Extractors
Extract structured data from documents using AI
Extractors use AI to pull structured data from unstructured documents—PDFs, images, scanned forms, and more. Define what data you need, and the AI finds and extracts it.
How Extraction Works
- Input — A document (PDF, image, or scanned file)
- Schema — You define what fields to extract
- AI Processing — The model reads the document and identifies matching data
- Output — Structured data ready for your workflow
The AI handles variations in document layouts, handwriting, and formatting. You don't need to define exact positions or parsing rules.
Defining a Schema
A schema describes what data to extract. Each field has:
- Name — The field identifier (e.g.,
vendor_name) - Type — String, number, boolean, list, or object
- Description — Helps the AI understand what to look for
Example: Invoice Extraction
The description is key—it guides the AI. "The total amount due" is better than just "total".
Using the Extract Document Action
- Add Extract Document to your workflow
- Configure the Document input (from trigger, previous step, or URL)
- Define your Schema using the schema builder or JSON
- The output is a structured object matching your schema
Access extracted data in subsequent steps:
{
{
steps.extract.vendor_name;
}
}
{
{
steps.extract.line_items[0].description;
}
}Document Types
Extractors handle many document types:
| Type | Examples |
|---|---|
| PDFs | Invoices, contracts, forms, reports |
| Images | Scanned documents, photos of receipts, screenshots |
| Scanned documents | Paper forms that were digitized |
| Spreadsheets | CSV, Excel, Google Sheets |
The AI adapts to different layouts automatically. An invoice from Vendor A can look completely different from Vendor B, and extraction still works.
Best Practices
Using Extractors via the API
You can run extractions programmatically using the Flint API with an API key. This is useful for integrating extraction into your own applications, scripts, or external systems without building a workflow.
Authentication
Include your API key in the Authorization header. See API Keys for how to create one with extractions:create permission.
Running an Extraction
Send a POST request to /extractions with your document file IDs and a JSON schema defining the fields to extract:
curl -X POST "https://steel.flint.com/extractions" \
-H "Authorization: Bearer your-api-key-here" \
-H "Content-Type: application/json" \
-d '{
"fileIds": ["file_abc123"],
"schema": {
"type": "object",
"properties": {
"vendor_name": {
"type": "string",
"description": "The name of the vendor or supplier"
},
"invoice_number": {
"type": "string",
"description": "The unique invoice identifier"
},
"total_amount": {
"type": "number",
"description": "The total amount due including tax"
},
"line_items": {
"type": "array",
"description": "Individual items on the invoice",
"items": {
"type": "object",
"properties": {
"description": { "type": "string" },
"quantity": { "type": "number" },
"price": { "type": "number" }
}
}
}
},
"required": ["vendor_name", "total_amount"]
}
}'The response includes the extracted data and a confidence score:
{
"id": "ext_123",
"status": "success",
"result": {
"vendor_name": "Acme Corp",
"invoice_number": "INV-2025-0042",
"total_amount": 1250.00,
"line_items": [
{ "description": "Widget A", "quantity": 5, "price": 250.00 }
]
},
"confidence": 3
}Retrieving Extraction Results
Fetch a specific extraction by ID:
curl "https://steel.flint.com/extractions/ext_123" \
-H "Authorization: Bearer your-api-key-here"Or list all extractions:
curl "https://steel.flint.com/extractions" \
-H "Authorization: Bearer your-api-key-here"A JSON Schema is a standard format (json-schema.org) for describing the structure of JSON data. It defines what fields to expect, their types (string, number, boolean, array, object), which fields are required, and descriptions of each field. Flint uses JSON Schema to tell the AI exactly what data to extract from your documents. You define the shape of the output you want, and the AI fills it in.

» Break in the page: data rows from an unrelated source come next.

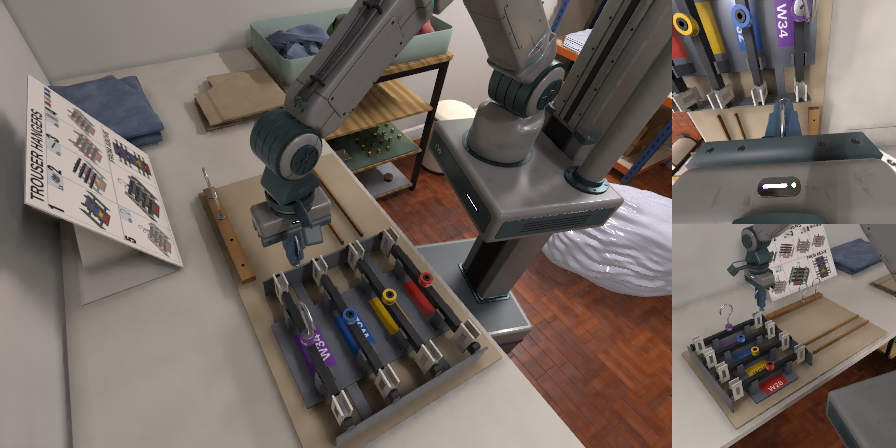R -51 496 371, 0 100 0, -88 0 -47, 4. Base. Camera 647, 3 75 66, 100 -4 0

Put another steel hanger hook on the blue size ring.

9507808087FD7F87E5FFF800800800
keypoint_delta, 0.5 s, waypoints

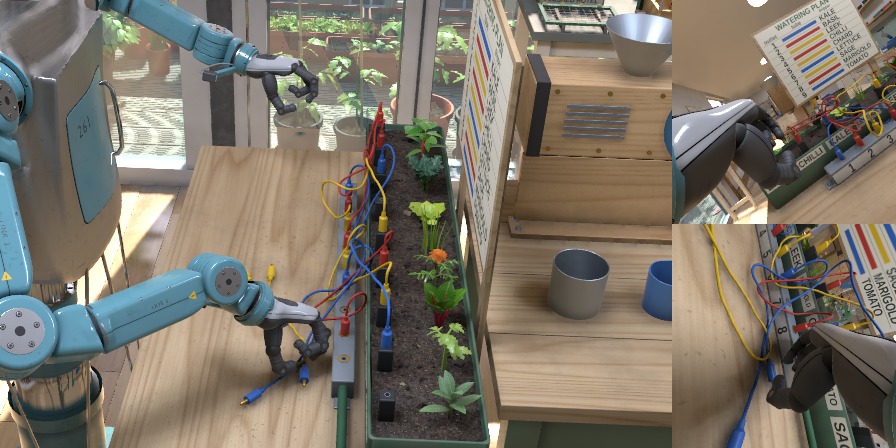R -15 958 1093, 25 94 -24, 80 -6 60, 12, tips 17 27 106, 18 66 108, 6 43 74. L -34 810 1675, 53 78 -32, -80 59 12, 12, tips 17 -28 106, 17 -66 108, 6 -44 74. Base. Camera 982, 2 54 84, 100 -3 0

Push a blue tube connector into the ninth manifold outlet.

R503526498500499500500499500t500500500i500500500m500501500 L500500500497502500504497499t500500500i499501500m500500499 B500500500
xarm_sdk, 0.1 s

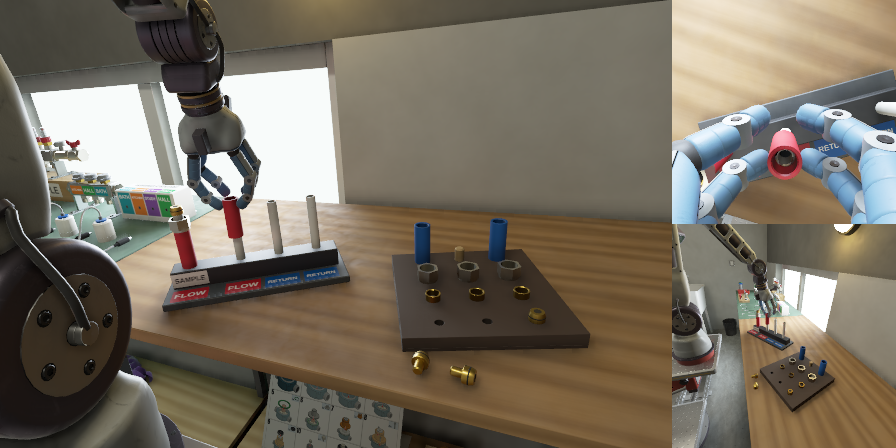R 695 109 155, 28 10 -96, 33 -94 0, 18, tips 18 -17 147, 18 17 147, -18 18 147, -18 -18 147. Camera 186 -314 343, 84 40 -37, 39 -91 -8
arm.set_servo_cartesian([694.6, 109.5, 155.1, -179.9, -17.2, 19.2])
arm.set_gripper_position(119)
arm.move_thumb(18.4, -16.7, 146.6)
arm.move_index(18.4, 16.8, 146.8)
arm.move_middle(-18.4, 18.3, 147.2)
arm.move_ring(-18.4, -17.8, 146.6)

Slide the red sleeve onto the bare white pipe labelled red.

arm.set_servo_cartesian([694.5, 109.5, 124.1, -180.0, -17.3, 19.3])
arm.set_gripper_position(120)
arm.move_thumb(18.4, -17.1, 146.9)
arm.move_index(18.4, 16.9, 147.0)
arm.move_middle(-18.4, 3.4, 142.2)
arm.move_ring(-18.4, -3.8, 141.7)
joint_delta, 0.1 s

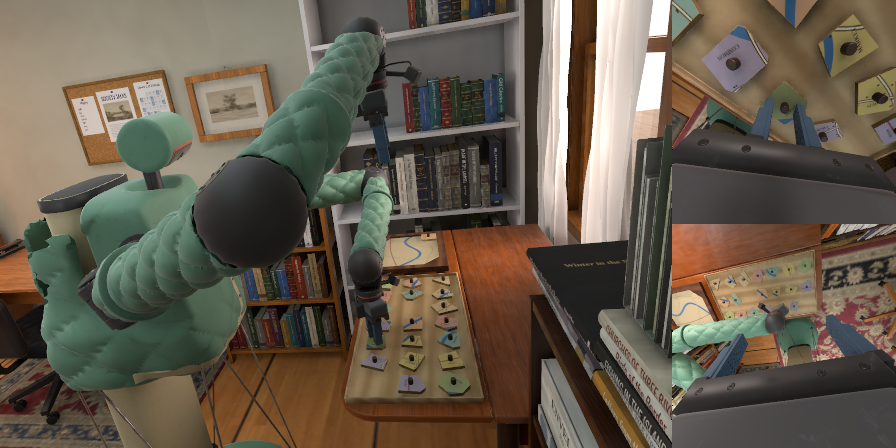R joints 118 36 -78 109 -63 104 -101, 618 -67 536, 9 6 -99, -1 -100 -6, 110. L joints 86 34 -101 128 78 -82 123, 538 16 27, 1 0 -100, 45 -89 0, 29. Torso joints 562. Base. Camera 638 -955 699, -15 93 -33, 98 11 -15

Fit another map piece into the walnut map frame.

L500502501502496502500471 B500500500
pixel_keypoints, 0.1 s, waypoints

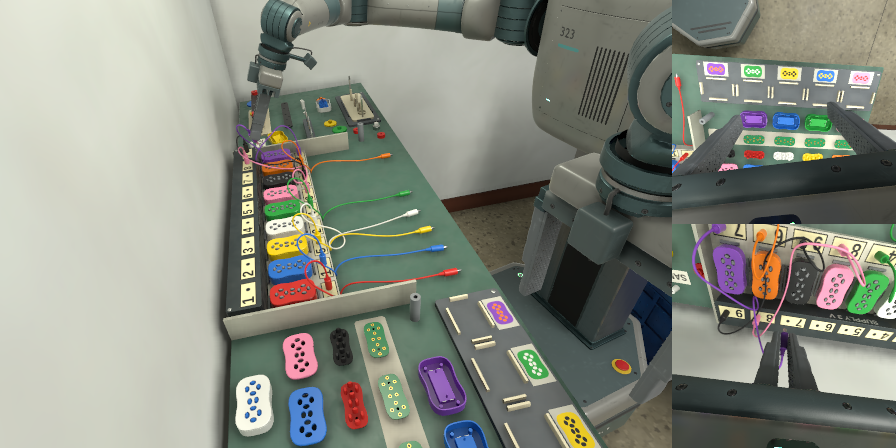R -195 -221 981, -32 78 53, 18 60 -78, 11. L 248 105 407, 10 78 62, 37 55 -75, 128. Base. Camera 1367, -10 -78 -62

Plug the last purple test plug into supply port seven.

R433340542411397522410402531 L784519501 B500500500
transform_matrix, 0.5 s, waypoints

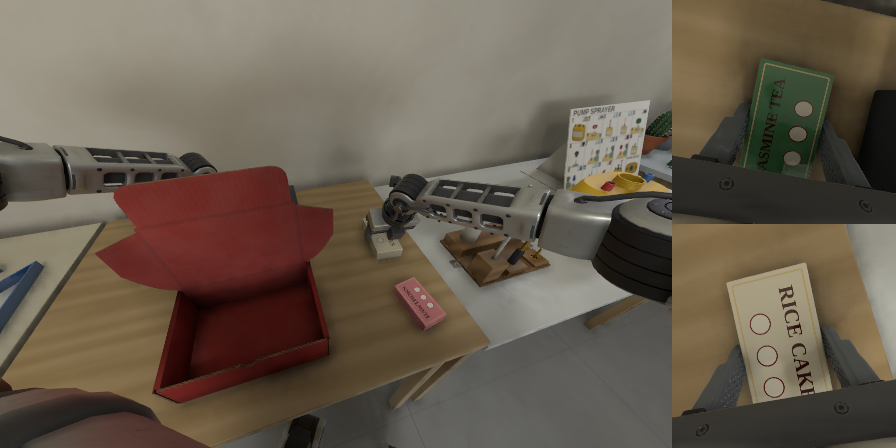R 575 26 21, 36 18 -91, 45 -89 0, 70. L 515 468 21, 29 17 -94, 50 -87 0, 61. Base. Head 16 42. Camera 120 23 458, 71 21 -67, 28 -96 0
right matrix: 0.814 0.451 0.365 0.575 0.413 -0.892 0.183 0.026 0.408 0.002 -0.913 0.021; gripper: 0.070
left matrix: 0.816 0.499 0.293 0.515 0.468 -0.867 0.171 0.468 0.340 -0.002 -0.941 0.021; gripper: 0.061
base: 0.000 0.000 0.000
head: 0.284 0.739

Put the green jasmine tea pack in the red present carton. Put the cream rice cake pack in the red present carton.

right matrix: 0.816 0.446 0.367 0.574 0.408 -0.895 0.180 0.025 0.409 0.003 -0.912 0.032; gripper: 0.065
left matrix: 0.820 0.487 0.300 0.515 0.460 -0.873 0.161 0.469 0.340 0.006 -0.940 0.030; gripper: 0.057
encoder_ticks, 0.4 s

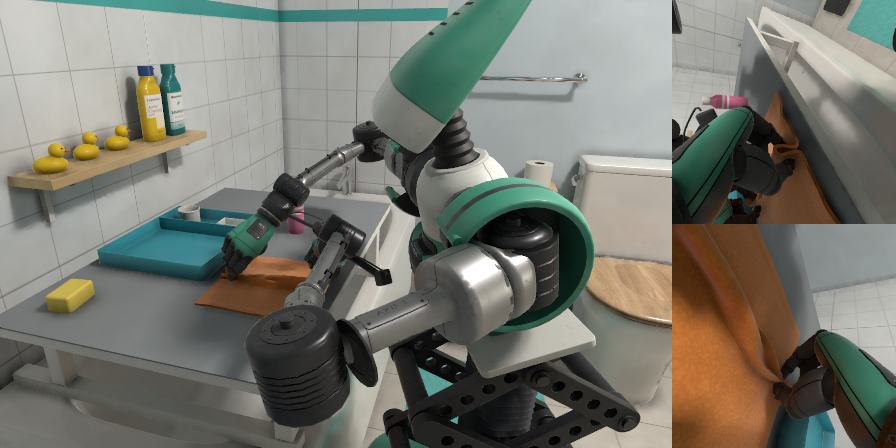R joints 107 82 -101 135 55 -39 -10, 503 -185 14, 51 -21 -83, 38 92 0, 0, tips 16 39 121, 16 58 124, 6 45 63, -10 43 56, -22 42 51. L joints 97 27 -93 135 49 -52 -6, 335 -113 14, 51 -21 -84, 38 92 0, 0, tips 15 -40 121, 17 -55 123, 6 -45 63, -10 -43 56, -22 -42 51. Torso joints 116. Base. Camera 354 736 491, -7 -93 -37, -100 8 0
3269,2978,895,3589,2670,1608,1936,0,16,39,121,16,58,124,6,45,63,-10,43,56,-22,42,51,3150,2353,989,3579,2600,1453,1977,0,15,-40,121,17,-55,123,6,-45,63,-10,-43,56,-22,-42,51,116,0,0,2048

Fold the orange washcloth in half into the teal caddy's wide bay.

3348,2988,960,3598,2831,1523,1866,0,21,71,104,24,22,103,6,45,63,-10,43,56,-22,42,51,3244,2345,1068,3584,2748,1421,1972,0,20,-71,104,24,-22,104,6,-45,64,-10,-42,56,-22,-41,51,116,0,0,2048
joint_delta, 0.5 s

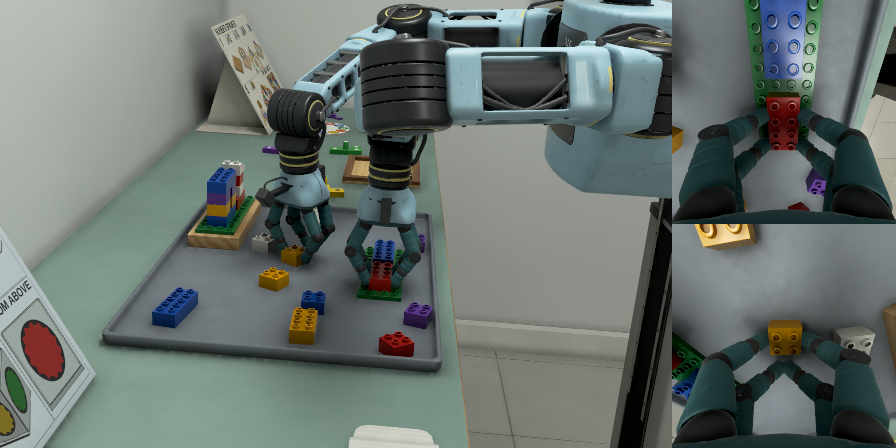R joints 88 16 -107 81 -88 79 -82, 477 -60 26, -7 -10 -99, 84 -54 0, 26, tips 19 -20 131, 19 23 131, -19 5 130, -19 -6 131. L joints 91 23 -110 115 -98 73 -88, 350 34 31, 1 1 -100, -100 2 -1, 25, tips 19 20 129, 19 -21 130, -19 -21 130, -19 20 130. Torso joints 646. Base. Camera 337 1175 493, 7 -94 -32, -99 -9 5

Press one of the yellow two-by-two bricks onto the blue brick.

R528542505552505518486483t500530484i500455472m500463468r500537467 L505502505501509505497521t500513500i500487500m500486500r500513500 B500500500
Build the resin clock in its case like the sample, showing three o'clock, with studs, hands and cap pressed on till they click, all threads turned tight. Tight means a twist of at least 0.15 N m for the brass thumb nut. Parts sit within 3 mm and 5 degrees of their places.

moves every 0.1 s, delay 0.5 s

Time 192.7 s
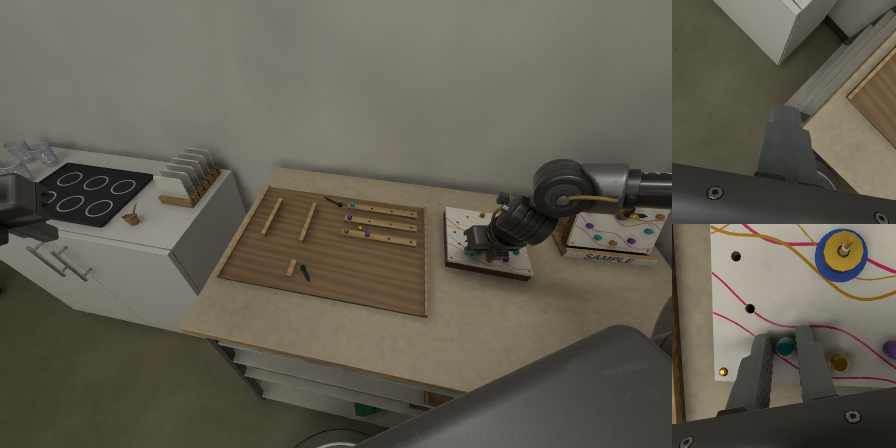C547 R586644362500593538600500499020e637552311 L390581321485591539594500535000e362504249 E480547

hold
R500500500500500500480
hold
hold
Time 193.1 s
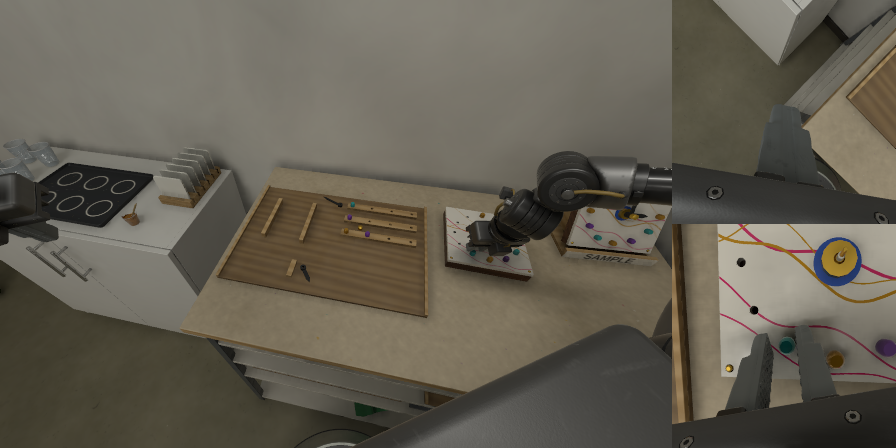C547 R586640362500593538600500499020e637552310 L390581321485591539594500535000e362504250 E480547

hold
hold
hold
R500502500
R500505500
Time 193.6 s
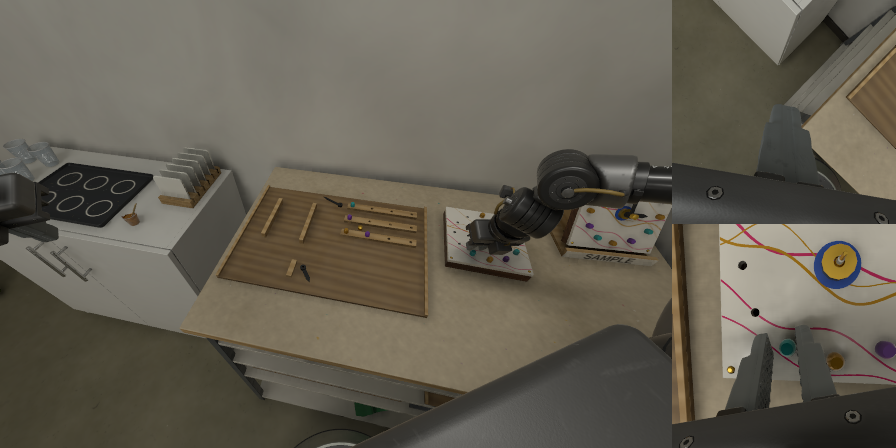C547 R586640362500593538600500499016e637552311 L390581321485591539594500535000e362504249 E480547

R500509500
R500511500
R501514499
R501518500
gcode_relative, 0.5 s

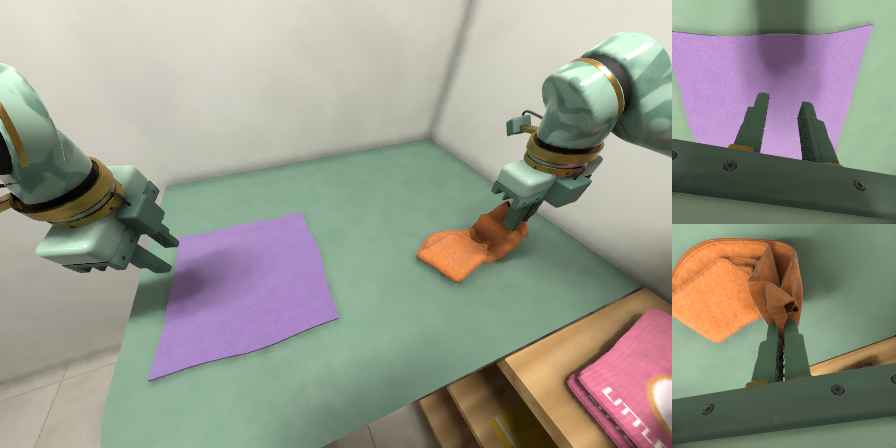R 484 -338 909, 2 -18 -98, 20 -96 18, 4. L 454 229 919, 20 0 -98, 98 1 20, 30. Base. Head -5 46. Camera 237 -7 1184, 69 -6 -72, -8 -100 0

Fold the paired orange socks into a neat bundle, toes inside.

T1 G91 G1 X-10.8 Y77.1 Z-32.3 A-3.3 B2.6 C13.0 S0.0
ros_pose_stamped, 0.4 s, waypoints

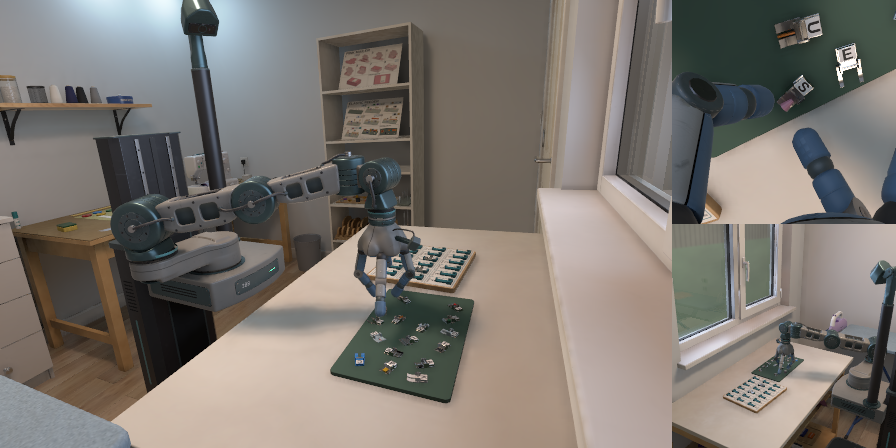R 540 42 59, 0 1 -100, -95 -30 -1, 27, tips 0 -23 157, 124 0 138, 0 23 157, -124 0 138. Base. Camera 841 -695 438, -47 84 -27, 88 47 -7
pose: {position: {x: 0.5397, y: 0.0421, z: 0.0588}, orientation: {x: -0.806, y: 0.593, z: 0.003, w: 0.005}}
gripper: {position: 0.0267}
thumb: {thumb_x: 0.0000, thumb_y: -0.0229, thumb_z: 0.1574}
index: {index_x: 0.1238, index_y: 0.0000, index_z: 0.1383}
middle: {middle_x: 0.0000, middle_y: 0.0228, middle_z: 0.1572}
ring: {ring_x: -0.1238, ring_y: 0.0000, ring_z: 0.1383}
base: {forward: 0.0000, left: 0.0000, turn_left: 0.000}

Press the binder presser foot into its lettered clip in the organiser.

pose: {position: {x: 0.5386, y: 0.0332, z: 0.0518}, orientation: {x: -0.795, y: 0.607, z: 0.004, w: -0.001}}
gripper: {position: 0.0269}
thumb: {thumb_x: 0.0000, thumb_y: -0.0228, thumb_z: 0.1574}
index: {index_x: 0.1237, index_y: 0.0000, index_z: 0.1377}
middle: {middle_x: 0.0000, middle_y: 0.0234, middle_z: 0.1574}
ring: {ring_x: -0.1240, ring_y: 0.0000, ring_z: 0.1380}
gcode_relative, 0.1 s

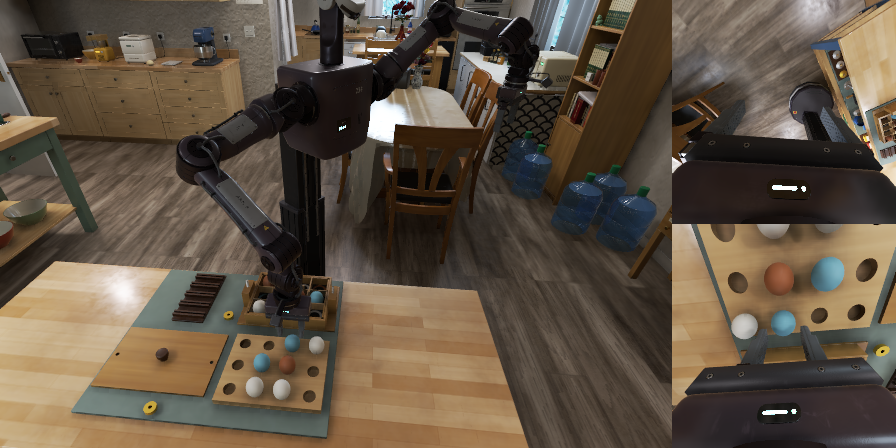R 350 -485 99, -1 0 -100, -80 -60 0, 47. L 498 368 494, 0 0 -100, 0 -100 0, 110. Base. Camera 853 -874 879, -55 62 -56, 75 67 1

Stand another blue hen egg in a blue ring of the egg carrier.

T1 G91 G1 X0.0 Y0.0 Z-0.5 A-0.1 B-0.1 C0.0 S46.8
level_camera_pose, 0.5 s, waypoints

Example: Processing Incoming Invoices
A typical invoice processing workflow:
- Email Trigger — Invoice arrives as email attachment
- Extract Document — Pull vendor, amount, line items, dates
- Intervention — Reviewer verifies extracted data
- HTTP Call — Send approved data to accounting system
- Fill Document — Generate a payment authorization form
The extraction step turns an unstructured PDF into clean, structured data that flows through your entire process.
Accuracy and Confidence
Extraction accuracy depends on:
- Document quality — Clear scans extract better than blurry photos
- Schema clarity — Descriptive field names and descriptions help
- Document complexity — Simple forms are easier than dense contracts
For critical data, pair extraction with intervention review to catch and correct any errors before they propagate.